The tensions threatened to upset a carefully calculated U.N. strategy of striking Aidid while minimizing civilian casualties. The first two nights of air strikes and ground action were carried out with surgical precision, apparently leaving only one dead and two wounded.

The United Nations needs public support to carry out the relief and reconstruction programs for which it came to Somalia. U.N. officials have, with the help of leaflets dropped from helicopters and a U.N.-run Somali-language radio station, carefully laid out their reasons for assaulting Aidid, emphasizing that their fight is against one recalcitrant faction and its leader, not against the people of Somalia.

The street shootings seemed to undermine that message.

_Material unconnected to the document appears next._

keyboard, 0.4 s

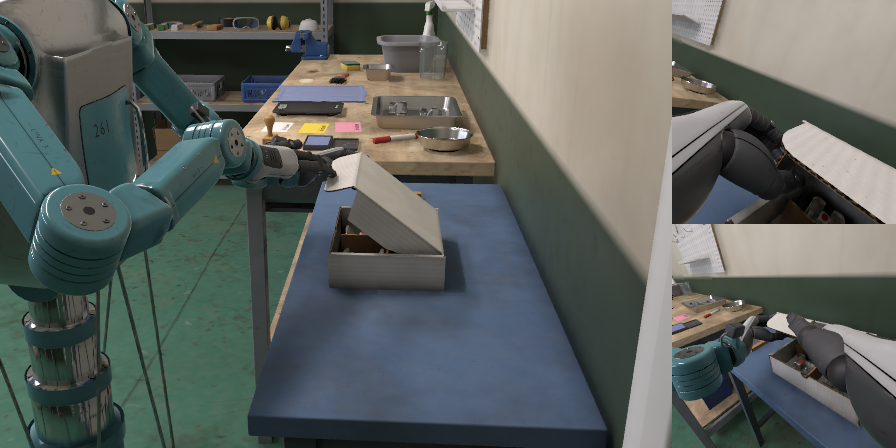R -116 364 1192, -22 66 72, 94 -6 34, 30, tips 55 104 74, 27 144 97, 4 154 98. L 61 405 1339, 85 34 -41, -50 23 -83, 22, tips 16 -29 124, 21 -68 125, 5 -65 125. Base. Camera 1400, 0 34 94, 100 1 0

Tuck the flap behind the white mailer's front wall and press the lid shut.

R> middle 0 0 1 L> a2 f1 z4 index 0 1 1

“This thing can escalate and escalate and escalate,” said Mike McDonagh, Somalia field director for the Irish charity Concern. One of the few foreign aid workers to remain through the recent turmoil, he raised the possibility of sniper attacks on troops.

“People will get angrier and angrier,” he said.

Hours after Sunday’s shooting, retired U.S. Adm. Jonathan Howe, the U.N. secretary general’s special representative, defended the Pakistani forces in a telephone interview with the British Broadcasting Corp.

Howe said that the demonstrators had pressed against the Pakistani positions, using women and children to shield armed men, and that the soldiers had fired warning shots.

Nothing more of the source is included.